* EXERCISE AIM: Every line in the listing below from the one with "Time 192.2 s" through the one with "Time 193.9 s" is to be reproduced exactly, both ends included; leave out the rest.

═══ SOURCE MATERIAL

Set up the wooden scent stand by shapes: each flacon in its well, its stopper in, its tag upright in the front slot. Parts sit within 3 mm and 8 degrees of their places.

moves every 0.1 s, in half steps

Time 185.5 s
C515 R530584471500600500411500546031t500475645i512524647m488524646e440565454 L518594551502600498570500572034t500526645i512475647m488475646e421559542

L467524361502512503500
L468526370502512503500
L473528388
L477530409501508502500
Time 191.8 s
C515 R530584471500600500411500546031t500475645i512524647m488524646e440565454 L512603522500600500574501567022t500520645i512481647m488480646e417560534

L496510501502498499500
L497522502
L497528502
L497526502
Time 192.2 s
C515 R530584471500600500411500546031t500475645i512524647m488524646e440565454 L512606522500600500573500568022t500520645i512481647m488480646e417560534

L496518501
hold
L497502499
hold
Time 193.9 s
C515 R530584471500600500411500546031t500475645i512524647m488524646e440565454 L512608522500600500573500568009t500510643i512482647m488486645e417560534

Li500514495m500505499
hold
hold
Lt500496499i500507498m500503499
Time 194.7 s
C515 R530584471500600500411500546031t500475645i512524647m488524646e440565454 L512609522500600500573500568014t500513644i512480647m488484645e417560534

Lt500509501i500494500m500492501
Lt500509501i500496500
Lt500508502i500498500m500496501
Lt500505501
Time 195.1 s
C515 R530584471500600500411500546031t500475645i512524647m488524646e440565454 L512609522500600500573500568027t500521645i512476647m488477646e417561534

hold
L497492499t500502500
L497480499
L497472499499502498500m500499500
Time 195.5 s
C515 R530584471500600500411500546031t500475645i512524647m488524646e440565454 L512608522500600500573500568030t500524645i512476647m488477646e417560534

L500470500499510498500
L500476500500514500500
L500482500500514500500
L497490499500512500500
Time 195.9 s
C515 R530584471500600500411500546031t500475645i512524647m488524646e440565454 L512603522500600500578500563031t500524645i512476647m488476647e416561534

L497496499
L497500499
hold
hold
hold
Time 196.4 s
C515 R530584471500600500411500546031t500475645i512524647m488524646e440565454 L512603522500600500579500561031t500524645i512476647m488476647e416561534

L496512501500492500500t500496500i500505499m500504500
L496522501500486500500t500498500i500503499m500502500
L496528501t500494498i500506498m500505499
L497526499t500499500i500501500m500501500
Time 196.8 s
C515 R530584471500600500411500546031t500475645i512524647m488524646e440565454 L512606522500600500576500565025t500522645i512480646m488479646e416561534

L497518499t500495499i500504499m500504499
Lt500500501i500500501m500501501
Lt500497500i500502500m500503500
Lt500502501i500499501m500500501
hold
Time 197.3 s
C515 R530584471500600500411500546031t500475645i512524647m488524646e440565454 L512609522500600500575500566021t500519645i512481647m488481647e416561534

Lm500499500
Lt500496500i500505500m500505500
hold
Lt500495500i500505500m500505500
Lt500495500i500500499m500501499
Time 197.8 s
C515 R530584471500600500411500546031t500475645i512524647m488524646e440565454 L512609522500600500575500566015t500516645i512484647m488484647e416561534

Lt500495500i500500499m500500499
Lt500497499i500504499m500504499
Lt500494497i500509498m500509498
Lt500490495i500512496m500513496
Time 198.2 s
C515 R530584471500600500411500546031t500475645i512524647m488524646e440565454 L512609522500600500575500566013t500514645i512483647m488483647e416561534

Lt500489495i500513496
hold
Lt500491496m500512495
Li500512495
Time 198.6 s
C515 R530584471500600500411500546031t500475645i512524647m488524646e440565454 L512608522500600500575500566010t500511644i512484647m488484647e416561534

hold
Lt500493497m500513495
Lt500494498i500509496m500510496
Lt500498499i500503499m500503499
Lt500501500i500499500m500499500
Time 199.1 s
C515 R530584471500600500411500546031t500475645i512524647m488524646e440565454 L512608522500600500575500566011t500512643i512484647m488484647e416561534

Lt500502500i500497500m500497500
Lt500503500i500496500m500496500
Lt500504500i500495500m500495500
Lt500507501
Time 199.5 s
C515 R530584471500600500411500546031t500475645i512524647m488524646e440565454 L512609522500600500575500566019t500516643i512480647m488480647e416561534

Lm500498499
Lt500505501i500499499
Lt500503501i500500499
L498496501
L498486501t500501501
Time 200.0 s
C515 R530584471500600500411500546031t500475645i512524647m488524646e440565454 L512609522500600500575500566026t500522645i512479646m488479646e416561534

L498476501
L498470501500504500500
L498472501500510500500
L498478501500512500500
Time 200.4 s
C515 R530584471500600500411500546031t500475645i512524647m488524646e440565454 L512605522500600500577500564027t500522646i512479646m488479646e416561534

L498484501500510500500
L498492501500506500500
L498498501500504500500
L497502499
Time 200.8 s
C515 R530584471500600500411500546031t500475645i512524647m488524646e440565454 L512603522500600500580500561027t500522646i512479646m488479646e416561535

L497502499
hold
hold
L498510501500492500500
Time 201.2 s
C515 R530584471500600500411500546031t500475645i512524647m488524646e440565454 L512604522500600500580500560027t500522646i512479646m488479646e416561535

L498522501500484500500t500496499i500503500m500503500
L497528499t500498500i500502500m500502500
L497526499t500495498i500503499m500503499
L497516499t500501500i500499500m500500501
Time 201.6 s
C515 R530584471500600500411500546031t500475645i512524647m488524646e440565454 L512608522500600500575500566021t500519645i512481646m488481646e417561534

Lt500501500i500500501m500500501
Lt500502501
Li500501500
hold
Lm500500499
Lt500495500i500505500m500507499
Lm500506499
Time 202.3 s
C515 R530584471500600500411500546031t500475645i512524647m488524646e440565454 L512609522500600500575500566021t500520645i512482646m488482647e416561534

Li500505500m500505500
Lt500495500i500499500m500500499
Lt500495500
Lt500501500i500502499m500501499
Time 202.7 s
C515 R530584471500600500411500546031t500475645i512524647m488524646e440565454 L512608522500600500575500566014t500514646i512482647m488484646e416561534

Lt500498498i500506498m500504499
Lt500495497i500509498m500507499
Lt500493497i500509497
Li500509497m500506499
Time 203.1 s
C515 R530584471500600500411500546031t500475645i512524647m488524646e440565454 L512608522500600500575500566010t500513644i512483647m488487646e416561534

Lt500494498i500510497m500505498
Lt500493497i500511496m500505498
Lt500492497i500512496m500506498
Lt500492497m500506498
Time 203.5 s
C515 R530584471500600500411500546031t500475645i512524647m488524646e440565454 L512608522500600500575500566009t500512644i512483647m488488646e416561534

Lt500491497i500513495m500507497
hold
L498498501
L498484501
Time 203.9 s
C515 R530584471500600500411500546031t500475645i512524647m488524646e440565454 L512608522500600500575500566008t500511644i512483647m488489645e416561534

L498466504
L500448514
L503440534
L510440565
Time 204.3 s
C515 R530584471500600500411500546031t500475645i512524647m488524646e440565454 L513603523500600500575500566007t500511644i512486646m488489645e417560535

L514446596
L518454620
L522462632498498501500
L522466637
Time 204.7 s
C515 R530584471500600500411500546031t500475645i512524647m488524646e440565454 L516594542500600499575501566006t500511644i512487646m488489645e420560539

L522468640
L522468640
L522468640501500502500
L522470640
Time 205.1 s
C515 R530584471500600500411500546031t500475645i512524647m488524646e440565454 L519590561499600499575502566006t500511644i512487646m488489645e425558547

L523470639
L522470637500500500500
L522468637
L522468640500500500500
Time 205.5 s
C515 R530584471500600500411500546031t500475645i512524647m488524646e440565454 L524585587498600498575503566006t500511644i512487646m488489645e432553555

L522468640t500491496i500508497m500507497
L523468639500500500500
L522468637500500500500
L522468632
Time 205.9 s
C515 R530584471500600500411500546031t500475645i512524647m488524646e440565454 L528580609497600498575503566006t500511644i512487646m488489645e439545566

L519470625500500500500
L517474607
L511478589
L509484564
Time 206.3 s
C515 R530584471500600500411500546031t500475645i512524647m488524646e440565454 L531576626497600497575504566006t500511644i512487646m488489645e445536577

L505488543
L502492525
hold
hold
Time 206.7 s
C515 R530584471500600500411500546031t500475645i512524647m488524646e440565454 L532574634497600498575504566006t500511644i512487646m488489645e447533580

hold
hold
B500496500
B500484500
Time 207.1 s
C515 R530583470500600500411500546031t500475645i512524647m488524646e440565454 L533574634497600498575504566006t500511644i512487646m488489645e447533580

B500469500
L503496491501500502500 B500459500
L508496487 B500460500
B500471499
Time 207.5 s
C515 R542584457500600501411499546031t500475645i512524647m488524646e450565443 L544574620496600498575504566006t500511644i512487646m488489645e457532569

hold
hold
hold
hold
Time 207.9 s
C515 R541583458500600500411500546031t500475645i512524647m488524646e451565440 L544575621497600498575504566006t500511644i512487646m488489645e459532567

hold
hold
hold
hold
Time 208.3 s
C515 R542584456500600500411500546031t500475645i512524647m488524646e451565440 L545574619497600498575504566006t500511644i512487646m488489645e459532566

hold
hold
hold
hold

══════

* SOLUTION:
Time 192.2 s
C515 R530584471500600500411500546031t500475645i512524647m488524646e440565454 L512606522500600500573500568022t500520645i512481647m488480646e417560534

L496518501
hold
L497502499
hold
Time 193.9 s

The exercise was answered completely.